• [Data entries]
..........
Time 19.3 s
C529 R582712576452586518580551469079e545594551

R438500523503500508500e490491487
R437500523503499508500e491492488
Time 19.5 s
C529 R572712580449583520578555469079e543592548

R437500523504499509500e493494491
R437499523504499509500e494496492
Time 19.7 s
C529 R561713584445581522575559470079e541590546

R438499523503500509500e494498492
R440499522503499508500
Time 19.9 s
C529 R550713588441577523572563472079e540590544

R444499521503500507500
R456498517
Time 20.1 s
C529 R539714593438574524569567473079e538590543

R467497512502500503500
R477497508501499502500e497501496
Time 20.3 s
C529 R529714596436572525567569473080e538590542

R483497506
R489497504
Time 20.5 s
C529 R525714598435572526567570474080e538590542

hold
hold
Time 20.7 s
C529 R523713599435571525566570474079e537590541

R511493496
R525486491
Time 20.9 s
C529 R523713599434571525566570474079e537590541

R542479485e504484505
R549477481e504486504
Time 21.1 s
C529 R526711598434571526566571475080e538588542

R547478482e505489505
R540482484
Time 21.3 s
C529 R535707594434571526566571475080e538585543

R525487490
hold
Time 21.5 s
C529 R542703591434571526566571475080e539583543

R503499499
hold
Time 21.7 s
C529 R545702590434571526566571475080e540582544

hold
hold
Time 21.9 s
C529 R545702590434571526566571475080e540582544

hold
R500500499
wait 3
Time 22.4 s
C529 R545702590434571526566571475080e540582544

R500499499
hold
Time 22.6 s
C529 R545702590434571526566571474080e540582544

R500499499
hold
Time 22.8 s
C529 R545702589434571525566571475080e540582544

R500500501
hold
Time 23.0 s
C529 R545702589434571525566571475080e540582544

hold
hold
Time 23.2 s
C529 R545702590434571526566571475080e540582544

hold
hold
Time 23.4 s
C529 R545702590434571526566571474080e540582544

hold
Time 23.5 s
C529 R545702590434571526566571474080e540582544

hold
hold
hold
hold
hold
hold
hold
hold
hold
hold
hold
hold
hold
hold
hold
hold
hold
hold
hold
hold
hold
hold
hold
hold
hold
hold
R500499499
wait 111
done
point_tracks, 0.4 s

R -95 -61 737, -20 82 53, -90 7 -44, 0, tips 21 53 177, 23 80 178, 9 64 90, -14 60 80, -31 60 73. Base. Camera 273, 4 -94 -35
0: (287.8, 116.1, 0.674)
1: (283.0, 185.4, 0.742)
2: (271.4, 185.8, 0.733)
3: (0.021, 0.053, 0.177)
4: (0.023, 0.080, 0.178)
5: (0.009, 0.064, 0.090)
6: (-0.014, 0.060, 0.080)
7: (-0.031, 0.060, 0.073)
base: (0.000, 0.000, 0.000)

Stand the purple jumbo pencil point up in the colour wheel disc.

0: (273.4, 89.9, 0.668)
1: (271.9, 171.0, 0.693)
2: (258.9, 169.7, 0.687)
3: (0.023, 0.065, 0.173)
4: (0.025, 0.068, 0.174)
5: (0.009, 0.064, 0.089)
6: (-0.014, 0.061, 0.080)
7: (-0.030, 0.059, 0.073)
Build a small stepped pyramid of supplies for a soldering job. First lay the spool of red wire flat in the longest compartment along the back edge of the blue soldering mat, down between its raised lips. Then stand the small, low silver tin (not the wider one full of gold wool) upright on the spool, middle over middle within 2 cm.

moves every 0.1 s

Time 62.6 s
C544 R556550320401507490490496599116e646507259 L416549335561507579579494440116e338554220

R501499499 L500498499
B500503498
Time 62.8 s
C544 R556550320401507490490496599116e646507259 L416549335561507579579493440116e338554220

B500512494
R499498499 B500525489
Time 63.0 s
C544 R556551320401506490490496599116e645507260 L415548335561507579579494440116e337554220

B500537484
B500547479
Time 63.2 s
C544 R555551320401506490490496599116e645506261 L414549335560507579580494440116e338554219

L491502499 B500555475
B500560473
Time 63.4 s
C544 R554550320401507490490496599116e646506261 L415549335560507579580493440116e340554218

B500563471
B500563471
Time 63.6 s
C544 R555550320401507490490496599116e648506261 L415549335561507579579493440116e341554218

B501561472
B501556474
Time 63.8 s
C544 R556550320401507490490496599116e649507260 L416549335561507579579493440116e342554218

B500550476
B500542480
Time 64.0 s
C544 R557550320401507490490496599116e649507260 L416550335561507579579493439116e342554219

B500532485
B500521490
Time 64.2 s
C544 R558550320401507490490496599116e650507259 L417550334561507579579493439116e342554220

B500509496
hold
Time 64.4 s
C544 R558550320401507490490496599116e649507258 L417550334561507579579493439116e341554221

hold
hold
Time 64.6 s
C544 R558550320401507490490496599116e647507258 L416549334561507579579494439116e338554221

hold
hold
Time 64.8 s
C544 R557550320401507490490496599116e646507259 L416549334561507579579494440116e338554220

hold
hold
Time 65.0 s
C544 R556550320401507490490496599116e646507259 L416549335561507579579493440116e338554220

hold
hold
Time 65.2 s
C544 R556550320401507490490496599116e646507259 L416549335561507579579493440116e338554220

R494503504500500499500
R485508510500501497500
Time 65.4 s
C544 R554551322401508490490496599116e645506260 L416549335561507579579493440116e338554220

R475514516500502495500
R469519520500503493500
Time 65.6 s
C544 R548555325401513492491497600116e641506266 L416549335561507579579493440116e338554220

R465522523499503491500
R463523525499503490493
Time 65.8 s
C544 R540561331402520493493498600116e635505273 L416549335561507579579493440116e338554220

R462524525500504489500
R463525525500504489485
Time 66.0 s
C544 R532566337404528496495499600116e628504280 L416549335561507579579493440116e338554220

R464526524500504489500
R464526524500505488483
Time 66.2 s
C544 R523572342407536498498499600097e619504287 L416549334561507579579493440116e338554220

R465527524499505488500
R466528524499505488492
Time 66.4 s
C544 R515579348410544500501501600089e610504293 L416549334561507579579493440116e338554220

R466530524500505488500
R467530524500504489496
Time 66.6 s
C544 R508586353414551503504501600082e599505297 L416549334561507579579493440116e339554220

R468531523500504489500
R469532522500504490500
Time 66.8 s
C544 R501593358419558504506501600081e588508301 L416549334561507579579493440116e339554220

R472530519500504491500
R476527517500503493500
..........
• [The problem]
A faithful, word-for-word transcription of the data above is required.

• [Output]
Time 19.3 s
C529 R582712576452586518580551469079e545594551

R438500523503500508500e490491487
R437500523503499508500e491492488
Time 19.5 s
C529 R572712580449583520578555469079e543592548

R437500523504499509500e493494491
R437499523504499509500e494496492
Time 19.7 s
C529 R561713584445581522575559470079e541590546

R438499523503500509500e494498492
R440499522503499508500
Time 19.9 s
C529 R550713588441577523572563472079e540590544

R444499521503500507500
R456498517
Time 20.1 s
C529 R539714593438574524569567473079e538590543

R467497512502500503500
R477497508501499502500e497501496
Time 20.3 s
C529 R529714596436572525567569473080e538590542

R483497506
R489497504
Time 20.5 s
C529 R525714598435572526567570474080e538590542

hold
hold
Time 20.7 s
C529 R523713599435571525566570474079e537590541

R511493496
R525486491
Time 20.9 s
C529 R523713599434571525566570474079e537590541

R542479485e504484505
R549477481e504486504
Time 21.1 s
C529 R526711598434571526566571475080e538588542

R547478482e505489505
R540482484
Time 21.3 s
C529 R535707594434571526566571475080e538585543

R525487490
hold
Time 21.5 s
C529 R542703591434571526566571475080e539583543

R503499499
hold
Time 21.7 s
C529 R545702590434571526566571475080e540582544

hold
hold
Time 21.9 s
C529 R545702590434571526566571475080e540582544

hold
R500500499
wait 3
Time 22.4 s
C529 R545702590434571526566571475080e540582544

R500499499
hold
Time 22.6 s
C529 R545702590434571526566571474080e540582544

R500499499
hold
Time 22.8 s
C529 R545702589434571525566571475080e540582544

R500500501
hold
Time 23.0 s
C529 R545702589434571525566571475080e540582544

hold
hold
Time 23.2 s
C529 R545702590434571526566571475080e540582544

hold
hold
Time 23.4 s
C529 R545702590434571526566571474080e540582544

hold
Time 23.5 s
C529 R545702590434571526566571474080e540582544

hold
hold
hold
hold
hold
hold
hold
hold
hold
hold
hold
hold
hold
hold
hold
hold
hold
hold
hold
hold
hold
hold
hold
hold
hold
hold
R500499499
wait 111
done
point_tracks, 0.4 s

R -95 -61 737, -20 82 53, -90 7 -44, 0, tips 21 53 177, 23 80 178, 9 64 90, -14 60 80, -31 60 73. Base. Camera 273, 4 -94 -35
0: (287.8, 116.1, 0.674)
1: (283.0, 185.4, 0.742)
2: (271.4, 185.8, 0.733)
3: (0.021, 0.053, 0.177)
4: (0.023, 0.080, 0.178)
5: (0.009, 0.064, 0.090)
6: (-0.014, 0.060, 0.080)
7: (-0.031, 0.060, 0.073)
base: (0.000, 0.000, 0.000)

Stand the purple jumbo pencil point up in the colour wheel disc.

0: (273.4, 89.9, 0.668)
1: (271.9, 171.0, 0.693)
2: (258.9, 169.7, 0.687)
3: (0.023, 0.065, 0.173)
4: (0.025, 0.068, 0.174)
5: (0.009, 0.064, 0.089)
6: (-0.014, 0.061, 0.080)
7: (-0.030, 0.059, 0.073)
Build a small stepped pyramid of supplies for a soldering job. First lay the spool of red wire flat in the longest compartment along the back edge of the blue soldering mat, down between its raised lips. Then stand the small, low silver tin (not the wider one full of gold wool) upright on the spool, middle over middle within 2 cm.

moves every 0.1 s

Time 62.6 s
C544 R556550320401507490490496599116e646507259 L416549335561507579579494440116e338554220

R501499499 L500498499
B500503498
Time 62.8 s
C544 R556550320401507490490496599116e646507259 L416549335561507579579493440116e338554220

B500512494
R499498499 B500525489
Time 63.0 s
C544 R556551320401506490490496599116e645507260 L415548335561507579579494440116e337554220

B500537484
B500547479
Time 63.2 s
C544 R555551320401506490490496599116e645506261 L414549335560507579580494440116e338554219

L491502499 B500555475
B500560473
Time 63.4 s
C544 R554550320401507490490496599116e646506261 L415549335560507579580493440116e340554218

B500563471
B500563471
Time 63.6 s
C544 R555550320401507490490496599116e648506261 L415549335561507579579493440116e341554218

B501561472
B501556474
Time 63.8 s
C544 R556550320401507490490496599116e649507260 L416549335561507579579493440116e342554218

B500550476
B500542480
Time 64.0 s
C544 R557550320401507490490496599116e649507260 L416550335561507579579493439116e342554219

B500532485
B500521490
Time 64.2 s
C544 R558550320401507490490496599116e650507259 L417550334561507579579493439116e342554220

B500509496
hold
Time 64.4 s
C544 R558550320401507490490496599116e649507258 L417550334561507579579493439116e341554221

hold
hold
Time 64.6 s
C544 R558550320401507490490496599116e647507258 L416549334561507579579494439116e338554221

hold
hold
Time 64.8 s
C544 R557550320401507490490496599116e646507259 L416549334561507579579494440116e338554220

hold
hold
Time 65.0 s
C544 R556550320401507490490496599116e646507259 L416549335561507579579493440116e338554220

hold
hold
Time 65.2 s
C544 R556550320401507490490496599116e646507259 L416549335561507579579493440116e338554220

R494503504500500499500
R485508510500501497500
Time 65.4 s
C544 R554551322401508490490496599116e645506260 L416549335561507579579493440116e338554220

R475514516500502495500
R469519520500503493500
Time 65.6 s
C544 R548555325401513492491497600116e641506266 L416549335561507579579493440116e338554220

R465522523499503491500
R463523525499503490493
Time 65.8 s
C544 R540561331402520493493498600116e635505273 L416549335561507579579493440116e338554220

R462524525500504489500
R463525525500504489485
Time 66.0 s
C544 R532566337404528496495499600116e628504280 L416549335561507579579493440116e338554220

R464526524500504489500
R464526524500505488483
Time 66.2 s
C544 R523572342407536498498499600097e619504287 L416549334561507579579493440116e338554220

R465527524499505488500
R466528524499505488492
Time 66.4 s
C544 R515579348410544500501501600089e610504293 L416549334561507579579493440116e338554220

R466530524500505488500
R467530524500504489496
Time 66.6 s
C544 R508586353414551503504501600082e599505297 L416549334561507579579493440116e339554220

R468531523500504489500
R469532522500504490500
Time 66.8 s
C544 R501593358419558504506501600081e588508301 L416549334561507579579493440116e339554220

R472530519500504491500
R476527517500503493500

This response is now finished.